Karena populasi orang Asia terus tumbuh di Amerika Serikat, semakin banyak pemilik rumah potensial akan dicegah mengakses kepemilikan rumah jika tidak ada yang dilakukan tentang hipotek dan penolakan pinjaman kecepatan. Menambah masalah adalah fakta bahwa tingkat kepemilikan rumah Asia adalah sebenarnya menurun, kemungkinan karena ketidakamanan pekerjaan yang disebabkan oleh respons federal terhadap pandemi COVID-19.

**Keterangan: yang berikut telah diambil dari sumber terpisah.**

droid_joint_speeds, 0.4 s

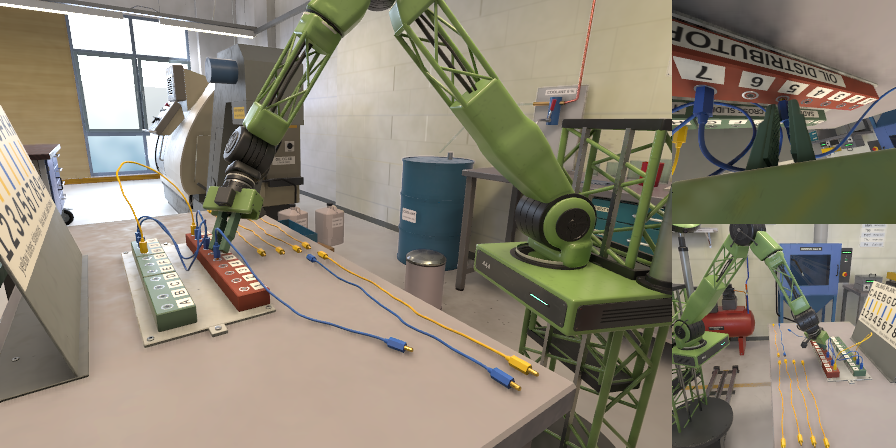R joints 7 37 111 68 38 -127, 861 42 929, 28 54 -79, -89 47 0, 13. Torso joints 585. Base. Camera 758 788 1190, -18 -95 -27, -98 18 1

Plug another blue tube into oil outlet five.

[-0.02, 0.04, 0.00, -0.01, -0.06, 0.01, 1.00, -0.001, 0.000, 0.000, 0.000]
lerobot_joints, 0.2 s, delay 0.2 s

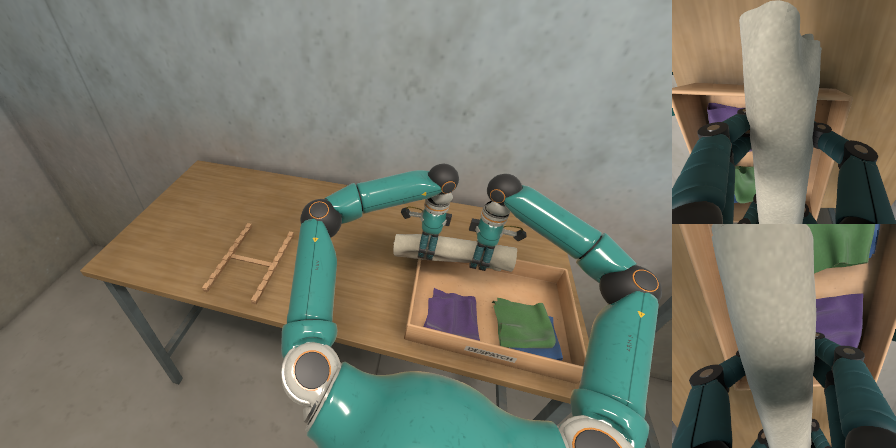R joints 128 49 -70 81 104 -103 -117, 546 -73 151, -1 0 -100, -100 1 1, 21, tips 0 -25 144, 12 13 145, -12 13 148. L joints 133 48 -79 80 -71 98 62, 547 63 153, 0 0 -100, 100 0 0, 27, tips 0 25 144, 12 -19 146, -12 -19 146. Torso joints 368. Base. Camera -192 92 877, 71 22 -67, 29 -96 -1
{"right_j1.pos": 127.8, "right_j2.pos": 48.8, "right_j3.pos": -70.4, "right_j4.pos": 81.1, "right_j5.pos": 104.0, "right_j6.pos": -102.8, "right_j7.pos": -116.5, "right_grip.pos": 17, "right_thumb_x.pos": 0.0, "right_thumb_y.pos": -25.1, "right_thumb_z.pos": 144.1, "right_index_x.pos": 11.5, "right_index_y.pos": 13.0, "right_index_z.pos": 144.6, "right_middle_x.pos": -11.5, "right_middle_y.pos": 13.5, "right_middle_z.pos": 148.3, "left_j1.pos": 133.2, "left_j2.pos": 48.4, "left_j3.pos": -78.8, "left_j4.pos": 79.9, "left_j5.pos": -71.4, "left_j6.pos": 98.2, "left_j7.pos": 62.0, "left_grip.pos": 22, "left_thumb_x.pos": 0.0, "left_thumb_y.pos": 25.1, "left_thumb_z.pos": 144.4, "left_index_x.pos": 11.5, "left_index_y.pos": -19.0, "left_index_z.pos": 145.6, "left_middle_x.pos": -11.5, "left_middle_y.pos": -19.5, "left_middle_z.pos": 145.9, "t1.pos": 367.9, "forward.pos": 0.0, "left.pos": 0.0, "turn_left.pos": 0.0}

Amy Kong, presiden Asosiasi Real Estat Amerika Asia Amerika, atau AREAA, mengatakan bahwa bagian dari masalah ini adalah budaya. Ketika Kong tumbuh dewasa, orang tuanya mengatakan kepadanya, “jangan gunakan uang yang tidak kamu miliki.” Orang lain yang juga diperingatkan terhadap skor kredit pembangun seperti kartu kredit mungkin mengalami kesulitan untuk menunjukkan kepada pemberi pinjaman bahwa mereka dapat mengambil risiko keuangan dari suatu hak Tanggungan.
Laporan The Urban Institute memperkuat langkah pertama yang kritis dalam mengembangkan solusi dan proposal kebijakan, kata Zhu. Dia menambahkan bahwa temuan laporan tersebut merupakan indikasi diskriminasi sistemik, tetapi tidak konklusif. Penelitian untuk memahami hambatan yang mengarah pada kesenjangan penyangkalan sangat penting untuk mengatasi masalah dengan solusi kebijakan khusus.

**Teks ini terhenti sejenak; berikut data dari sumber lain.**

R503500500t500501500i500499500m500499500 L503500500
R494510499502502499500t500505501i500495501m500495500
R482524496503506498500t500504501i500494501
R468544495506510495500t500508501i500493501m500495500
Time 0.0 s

Sejauh solusi berjalan, Kong mengatakan bahwa pelamar perlu berbicara jika mereka merasa mengalami diskriminasi dari pemberi pinjaman. Generasi sebelumnya tenang, kata Kong. “Kami tidak pernah ingin menimbulkan masalah… Jadi meskipun orang-orang mendiskriminasi kami atau memperlakukan kami secara berbeda, kami hanya menemukan cara untuk menyelesaikan sesuatu tanpa mengatakan apa-apa,” dia mengatakan. “Tetapi bagi saya, saat ini, kita harus benar-benar berbicara dan memberi tahu orang-orang bahwa ini bukan sesuatu yang saya inginkan dan saya tidak menerimanya.”